In a previous post, we talked about types of Big Data. However, another way to look at big data and define it is by looking at the characteristics of Big Data. In other words, what helps to identify makes Big Data as data that is big.
This post will explain the 6 main characteristics of Big Data. These characteristics are often known as the V’s of Big Data. They are as follows
Volume has to do with the size of the data. It is hard to comprehend how volume is measured in computer science when it comes to memory for many people. Most of the computers that the average person uses works in the range of gigabytes. For example, a dvd will hold about 5 gigabytes of data.
It is now becoming more and more common to find people with terabytes of storage. A terabyte is 1,000 gigabytes! This is enough memory to hold 500 dvds worth of data. The next step up is petabytes which is 1000 terabytes or 5,000,000 dvds.
Big data involves data that is large as in the examples above. Such massive amounts of data called on new ways of analysis.
Variety is another term for complexity. Big data can be highly or lowly complex. There was a previous post about structured and unstructured data that we won’t repeat here. The point is that these various levels of complexity make analysis highly difficult because of the tremendous amount of data mugging or cleaning of the data that is often necessary.
Velocity is the speed at which big data is created, stored, and or analyzed. Two approaches to processing data are batch and real-time. Batch processing involves collecting and cleaning the data in “batches” for processing.
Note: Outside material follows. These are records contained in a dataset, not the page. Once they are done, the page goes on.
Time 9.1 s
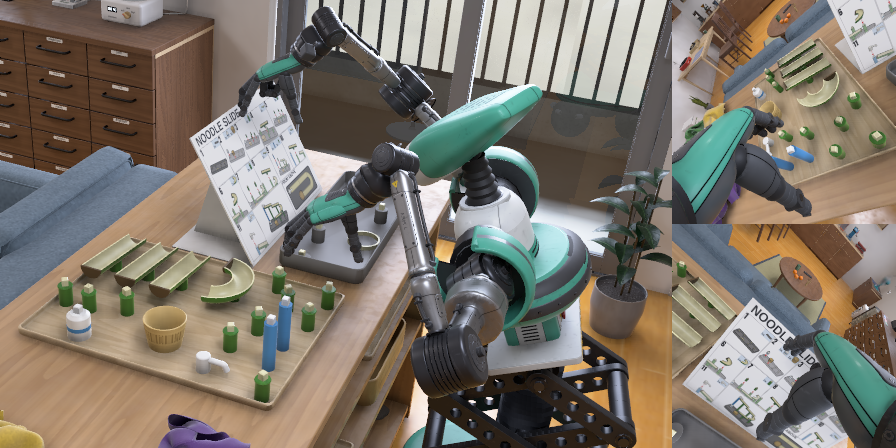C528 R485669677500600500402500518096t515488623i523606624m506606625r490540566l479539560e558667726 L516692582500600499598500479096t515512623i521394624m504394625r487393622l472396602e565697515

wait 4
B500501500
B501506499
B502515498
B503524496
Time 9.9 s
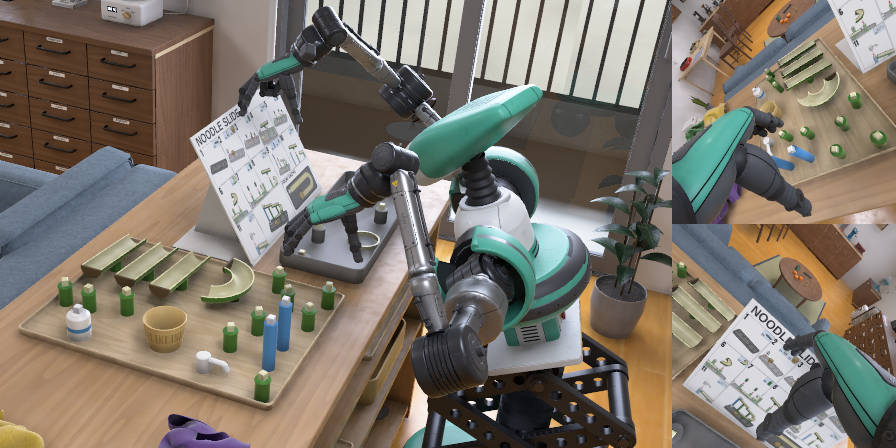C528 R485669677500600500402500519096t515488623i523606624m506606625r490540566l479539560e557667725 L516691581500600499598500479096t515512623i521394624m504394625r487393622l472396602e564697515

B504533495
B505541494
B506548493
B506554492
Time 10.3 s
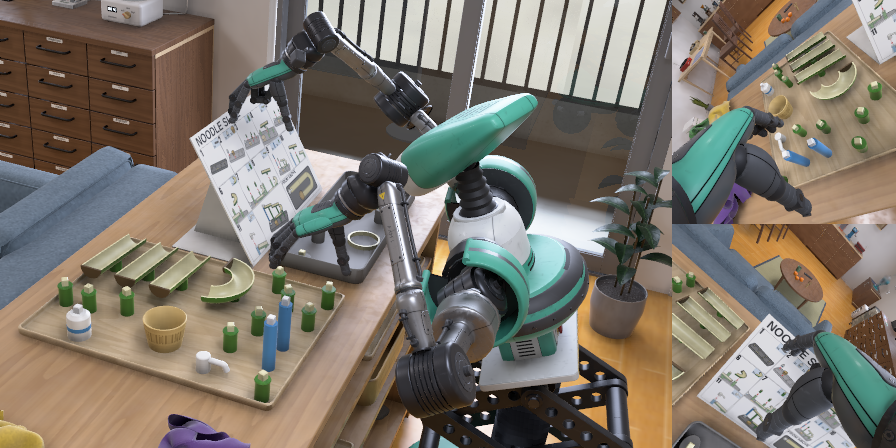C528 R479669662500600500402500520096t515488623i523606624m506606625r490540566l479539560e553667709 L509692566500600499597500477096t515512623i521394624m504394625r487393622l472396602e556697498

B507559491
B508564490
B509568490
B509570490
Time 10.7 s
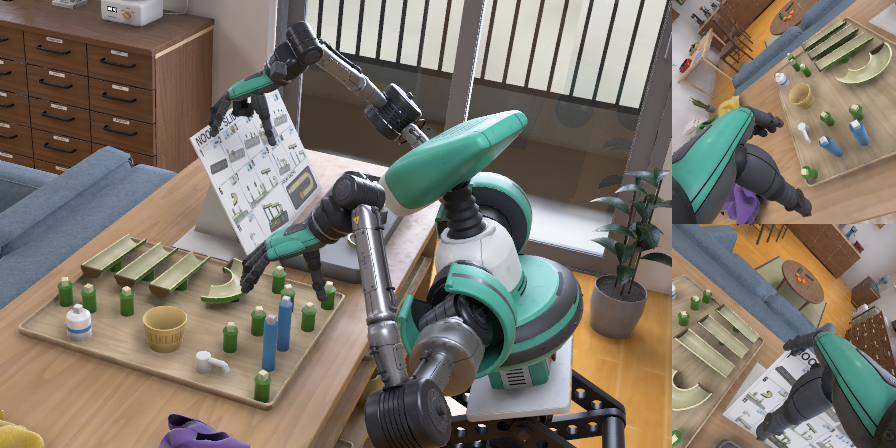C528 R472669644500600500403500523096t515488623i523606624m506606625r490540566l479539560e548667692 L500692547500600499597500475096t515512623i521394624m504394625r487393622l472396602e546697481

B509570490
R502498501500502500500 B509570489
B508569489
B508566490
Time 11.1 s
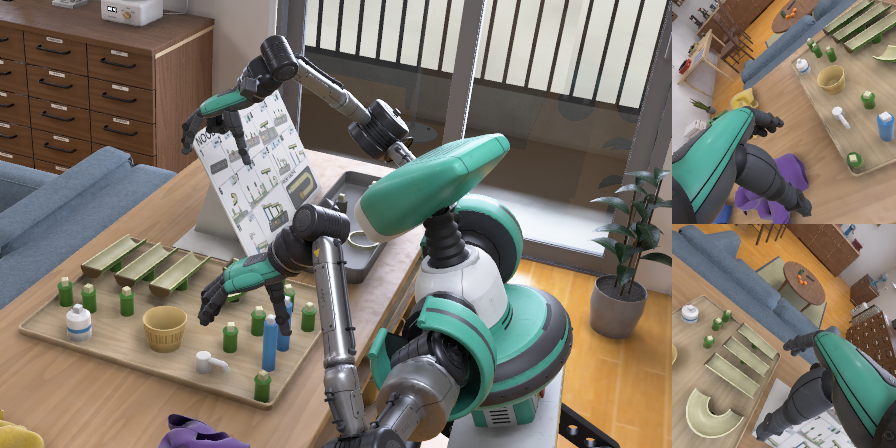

It is necessary to wait for all the “batches” to come in before making a decision. As such this is a slow process.
An alternative is real-team processing. This approach involves streaming the information into machines which process the data immediately.
The speed at which data needs to be processed is linked directly with the cost. As such, faster may not always be better or necessary.
The quality of the data is what veracity is. If the data is no good the results are no good. The most reliable data tends to be collected companies and other forms of enterprise. The next lower level is social media data. Finally, the lowest level of data is often data that is captured by sensors. The differences between the levels is often the lack of discrimination.
Valence is a term that is used in chemistry and has to do with how an element has electrons available for bonding with other elements. This can lead to complex molecules due to elements being interconnected through sharing electrons.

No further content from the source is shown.